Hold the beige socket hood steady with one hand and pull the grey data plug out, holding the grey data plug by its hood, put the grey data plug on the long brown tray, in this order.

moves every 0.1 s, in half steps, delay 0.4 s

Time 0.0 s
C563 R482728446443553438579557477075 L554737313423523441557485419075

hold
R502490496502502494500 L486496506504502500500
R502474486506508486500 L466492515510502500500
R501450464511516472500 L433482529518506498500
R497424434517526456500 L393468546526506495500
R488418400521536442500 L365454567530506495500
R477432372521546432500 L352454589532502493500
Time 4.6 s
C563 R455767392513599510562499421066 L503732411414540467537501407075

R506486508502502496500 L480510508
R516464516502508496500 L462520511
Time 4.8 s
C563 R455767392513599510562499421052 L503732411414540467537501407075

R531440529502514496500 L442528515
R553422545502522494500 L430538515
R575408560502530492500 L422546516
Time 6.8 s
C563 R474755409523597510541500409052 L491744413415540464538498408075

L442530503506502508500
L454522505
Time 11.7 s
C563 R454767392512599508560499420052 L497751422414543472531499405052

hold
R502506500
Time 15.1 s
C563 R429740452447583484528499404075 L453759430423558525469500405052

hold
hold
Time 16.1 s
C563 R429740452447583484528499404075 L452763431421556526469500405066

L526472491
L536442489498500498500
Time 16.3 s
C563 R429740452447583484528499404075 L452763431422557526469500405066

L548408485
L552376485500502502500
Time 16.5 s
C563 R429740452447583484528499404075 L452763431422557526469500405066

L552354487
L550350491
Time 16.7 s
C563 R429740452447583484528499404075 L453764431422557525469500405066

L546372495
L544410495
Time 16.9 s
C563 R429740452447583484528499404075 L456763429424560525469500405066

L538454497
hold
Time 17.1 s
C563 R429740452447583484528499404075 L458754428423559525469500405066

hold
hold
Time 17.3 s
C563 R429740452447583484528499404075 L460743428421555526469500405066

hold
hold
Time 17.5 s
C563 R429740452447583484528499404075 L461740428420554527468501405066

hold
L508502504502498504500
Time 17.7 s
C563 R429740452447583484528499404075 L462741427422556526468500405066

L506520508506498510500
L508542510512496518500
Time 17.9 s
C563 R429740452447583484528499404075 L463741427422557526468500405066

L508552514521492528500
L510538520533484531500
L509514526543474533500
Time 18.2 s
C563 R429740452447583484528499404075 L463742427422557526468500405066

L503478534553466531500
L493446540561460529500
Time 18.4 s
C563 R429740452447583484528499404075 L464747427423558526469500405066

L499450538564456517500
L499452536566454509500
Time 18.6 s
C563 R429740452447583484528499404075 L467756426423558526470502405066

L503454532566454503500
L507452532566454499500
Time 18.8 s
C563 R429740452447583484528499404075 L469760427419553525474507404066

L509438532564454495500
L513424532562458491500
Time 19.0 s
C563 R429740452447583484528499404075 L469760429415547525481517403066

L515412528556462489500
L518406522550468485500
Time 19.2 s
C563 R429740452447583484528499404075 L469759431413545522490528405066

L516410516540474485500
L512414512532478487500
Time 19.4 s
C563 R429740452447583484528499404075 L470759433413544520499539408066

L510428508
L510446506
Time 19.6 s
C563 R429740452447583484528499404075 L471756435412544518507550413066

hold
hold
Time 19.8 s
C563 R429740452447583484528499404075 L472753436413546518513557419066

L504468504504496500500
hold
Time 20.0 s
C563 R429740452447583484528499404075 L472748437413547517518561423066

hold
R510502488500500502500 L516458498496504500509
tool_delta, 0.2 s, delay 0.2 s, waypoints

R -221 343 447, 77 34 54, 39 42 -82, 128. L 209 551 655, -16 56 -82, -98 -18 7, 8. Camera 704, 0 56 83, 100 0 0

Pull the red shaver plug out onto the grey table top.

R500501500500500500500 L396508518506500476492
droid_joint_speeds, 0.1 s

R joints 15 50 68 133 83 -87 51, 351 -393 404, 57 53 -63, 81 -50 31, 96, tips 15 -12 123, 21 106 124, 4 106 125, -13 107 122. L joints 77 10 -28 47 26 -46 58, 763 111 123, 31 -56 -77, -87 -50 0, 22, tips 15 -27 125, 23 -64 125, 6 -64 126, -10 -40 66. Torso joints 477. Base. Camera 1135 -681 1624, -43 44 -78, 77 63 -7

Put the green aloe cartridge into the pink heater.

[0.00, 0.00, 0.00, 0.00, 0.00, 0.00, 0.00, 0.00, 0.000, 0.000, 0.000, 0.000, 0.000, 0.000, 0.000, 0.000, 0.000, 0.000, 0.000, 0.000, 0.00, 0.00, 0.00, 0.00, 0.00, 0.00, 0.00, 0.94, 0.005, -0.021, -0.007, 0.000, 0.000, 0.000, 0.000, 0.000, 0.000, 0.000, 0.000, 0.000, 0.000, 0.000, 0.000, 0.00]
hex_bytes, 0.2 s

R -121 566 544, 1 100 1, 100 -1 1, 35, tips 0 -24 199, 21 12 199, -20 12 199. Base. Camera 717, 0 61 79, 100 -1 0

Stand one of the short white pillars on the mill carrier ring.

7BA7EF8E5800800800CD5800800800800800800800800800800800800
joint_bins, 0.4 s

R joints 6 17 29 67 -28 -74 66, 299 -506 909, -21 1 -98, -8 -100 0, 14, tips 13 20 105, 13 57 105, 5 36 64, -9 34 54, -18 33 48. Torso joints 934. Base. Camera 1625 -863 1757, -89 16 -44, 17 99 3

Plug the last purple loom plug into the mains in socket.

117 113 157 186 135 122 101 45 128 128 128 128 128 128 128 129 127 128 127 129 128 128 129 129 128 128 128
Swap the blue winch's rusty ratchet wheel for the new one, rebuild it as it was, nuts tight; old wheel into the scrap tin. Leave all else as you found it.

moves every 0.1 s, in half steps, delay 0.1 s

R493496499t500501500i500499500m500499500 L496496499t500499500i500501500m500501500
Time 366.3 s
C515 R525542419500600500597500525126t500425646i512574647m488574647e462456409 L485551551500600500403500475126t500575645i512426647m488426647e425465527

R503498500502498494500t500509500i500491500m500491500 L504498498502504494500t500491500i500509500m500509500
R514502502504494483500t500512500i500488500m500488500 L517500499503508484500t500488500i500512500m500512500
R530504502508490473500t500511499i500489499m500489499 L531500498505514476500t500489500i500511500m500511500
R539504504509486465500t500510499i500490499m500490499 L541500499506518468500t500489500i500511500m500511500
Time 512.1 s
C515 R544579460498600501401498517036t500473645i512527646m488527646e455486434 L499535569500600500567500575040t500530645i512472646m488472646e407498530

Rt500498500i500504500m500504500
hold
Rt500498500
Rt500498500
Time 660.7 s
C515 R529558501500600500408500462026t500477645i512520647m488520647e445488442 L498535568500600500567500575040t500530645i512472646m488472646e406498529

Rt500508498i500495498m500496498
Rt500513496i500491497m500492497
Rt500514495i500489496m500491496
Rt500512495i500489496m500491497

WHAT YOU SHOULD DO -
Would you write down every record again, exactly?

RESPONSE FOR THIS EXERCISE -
Hold the beige socket hood steady with one hand and pull the grey data plug out, holding the grey data plug by its hood, put the grey data plug on the long brown tray, in this order.

moves every 0.1 s, in half steps, delay 0.4 s

Time 0.0 s
C563 R482728446443553438579557477075 L554737313423523441557485419075

hold
R502490496502502494500 L486496506504502500500
R502474486506508486500 L466492515510502500500
R501450464511516472500 L433482529518506498500
R497424434517526456500 L393468546526506495500
R488418400521536442500 L365454567530506495500
R477432372521546432500 L352454589532502493500
Time 4.6 s
C563 R455767392513599510562499421066 L503732411414540467537501407075

R506486508502502496500 L480510508
R516464516502508496500 L462520511
Time 4.8 s
C563 R455767392513599510562499421052 L503732411414540467537501407075

R531440529502514496500 L442528515
R553422545502522494500 L430538515
R575408560502530492500 L422546516
Time 6.8 s
C563 R474755409523597510541500409052 L491744413415540464538498408075

L442530503506502508500
L454522505
Time 11.7 s
C563 R454767392512599508560499420052 L497751422414543472531499405052

hold
R502506500
Time 15.1 s
C563 R429740452447583484528499404075 L453759430423558525469500405052

hold
hold
Time 16.1 s
C563 R429740452447583484528499404075 L452763431421556526469500405066

L526472491
L536442489498500498500
Time 16.3 s
C563 R429740452447583484528499404075 L452763431422557526469500405066

L548408485
L552376485500502502500
Time 16.5 s
C563 R429740452447583484528499404075 L452763431422557526469500405066

L552354487
L550350491
Time 16.7 s
C563 R429740452447583484528499404075 L453764431422557525469500405066

L546372495
L544410495
Time 16.9 s
C563 R429740452447583484528499404075 L456763429424560525469500405066

L538454497
hold
Time 17.1 s
C563 R429740452447583484528499404075 L458754428423559525469500405066

hold
hold
Time 17.3 s
C563 R429740452447583484528499404075 L460743428421555526469500405066

hold
hold
Time 17.5 s
C563 R429740452447583484528499404075 L461740428420554527468501405066

hold
L508502504502498504500
Time 17.7 s
C563 R429740452447583484528499404075 L462741427422556526468500405066

L506520508506498510500
L508542510512496518500
Time 17.9 s
C563 R429740452447583484528499404075 L463741427422557526468500405066

L508552514521492528500
L510538520533484531500
L509514526543474533500
Time 18.2 s
C563 R429740452447583484528499404075 L463742427422557526468500405066

L503478534553466531500
L493446540561460529500
Time 18.4 s
C563 R429740452447583484528499404075 L464747427423558526469500405066

L499450538564456517500
L499452536566454509500
Time 18.6 s
C563 R429740452447583484528499404075 L467756426423558526470502405066

L503454532566454503500
L507452532566454499500
Time 18.8 s
C563 R429740452447583484528499404075 L469760427419553525474507404066

L509438532564454495500
L513424532562458491500
Time 19.0 s
C563 R429740452447583484528499404075 L469760429415547525481517403066

L515412528556462489500
L518406522550468485500
Time 19.2 s
C563 R429740452447583484528499404075 L469759431413545522490528405066

L516410516540474485500
L512414512532478487500
Time 19.4 s
C563 R429740452447583484528499404075 L470759433413544520499539408066

L510428508
L510446506
Time 19.6 s
C563 R429740452447583484528499404075 L471756435412544518507550413066

hold
hold
Time 19.8 s
C563 R429740452447583484528499404075 L472753436413546518513557419066

L504468504504496500500
hold
Time 20.0 s
C563 R429740452447583484528499404075 L472748437413547517518561423066

hold
R510502488500500502500 L516458498496504500509
tool_delta, 0.2 s, delay 0.2 s, waypoints

R -221 343 447, 77 34 54, 39 42 -82, 128. L 209 551 655, -16 56 -82, -98 -18 7, 8. Camera 704, 0 56 83, 100 0 0

Pull the red shaver plug out onto the grey table top.

R500501500500500500500 L396508518506500476492
droid_joint_speeds, 0.1 s

R joints 15 50 68 133 83 -87 51, 351 -393 404, 57 53 -63, 81 -50 31, 96, tips 15 -12 123, 21 106 124, 4 106 125, -13 107 122. L joints 77 10 -28 47 26 -46 58, 763 111 123, 31 -56 -77, -87 -50 0, 22, tips 15 -27 125, 23 -64 125, 6 -64 126, -10 -40 66. Torso joints 477. Base. Camera 1135 -681 1624, -43 44 -78, 77 63 -7

Put the green aloe cartridge into the pink heater.

[0.00, 0.00, 0.00, 0.00, 0.00, 0.00, 0.00, 0.00, 0.000, 0.000, 0.000, 0.000, 0.000, 0.000, 0.000, 0.000, 0.000, 0.000, 0.000, 0.000, 0.00, 0.00, 0.00, 0.00, 0.00, 0.00, 0.00, 0.94, 0.005, -0.021, -0.007, 0.000, 0.000, 0.000, 0.000, 0.000, 0.000, 0.000, 0.000, 0.000, 0.000, 0.000, 0.000, 0.00]
hex_bytes, 0.2 s

R -121 566 544, 1 100 1, 100 -1 1, 35, tips 0 -24 199, 21 12 199, -20 12 199. Base. Camera 717, 0 61 79, 100 -1 0

Stand one of the short white pillars on the mill carrier ring.

7BA7EF8E5800800800CD5800800800800800800800800800800800800
joint_bins, 0.4 s

R joints 6 17 29 67 -28 -74 66, 299 -506 909, -21 1 -98, -8 -100 0, 14, tips 13 20 105, 13 57 105, 5 36 64, -9 34 54, -18 33 48. Torso joints 934. Base. Camera 1625 -863 1757, -89 16 -44, 17 99 3

Plug the last purple loom plug into the mains in socket.

117 113 157 186 135 122 101 45 128 128 128 128 128 128 128 129 127 128 127 129 128 128 129 129 128 128 128
Swap the blue winch's rusty ratchet wheel for the new one, rebuild it as it was, nuts tight; old wheel into the scrap tin. Leave all else as you found it.

moves every 0.1 s, in half steps, delay 0.1 s

R493496499t500501500i500499500m500499500 L496496499t500499500i500501500m500501500
Time 366.3 s
C515 R525542419500600500597500525126t500425646i512574647m488574647e462456409 L485551551500600500403500475126t500575645i512426647m488426647e425465527

R503498500502498494500t500509500i500491500m500491500 L504498498502504494500t500491500i500509500m500509500
R514502502504494483500t500512500i500488500m500488500 L517500499503508484500t500488500i500512500m500512500
R530504502508490473500t500511499i500489499m500489499 L531500498505514476500t500489500i500511500m500511500
R539504504509486465500t500510499i500490499m500490499 L541500499506518468500t500489500i500511500m500511500
Time 512.1 s
C515 R544579460498600501401498517036t500473645i512527646m488527646e455486434 L499535569500600500567500575040t500530645i512472646m488472646e407498530

Rt500498500i500504500m500504500
hold
Rt500498500
Rt500498500
Time 660.7 s
C515 R529558501500600500408500462026t500477645i512520647m488520647e445488442 L498535568500600500567500575040t500530645i512472646m488472646e406498529

Rt500508498i500495498m500496498
Rt500513496i500491497m500492497
Rt500514495i500489496m500491496
Rt500512495i500489496m500491497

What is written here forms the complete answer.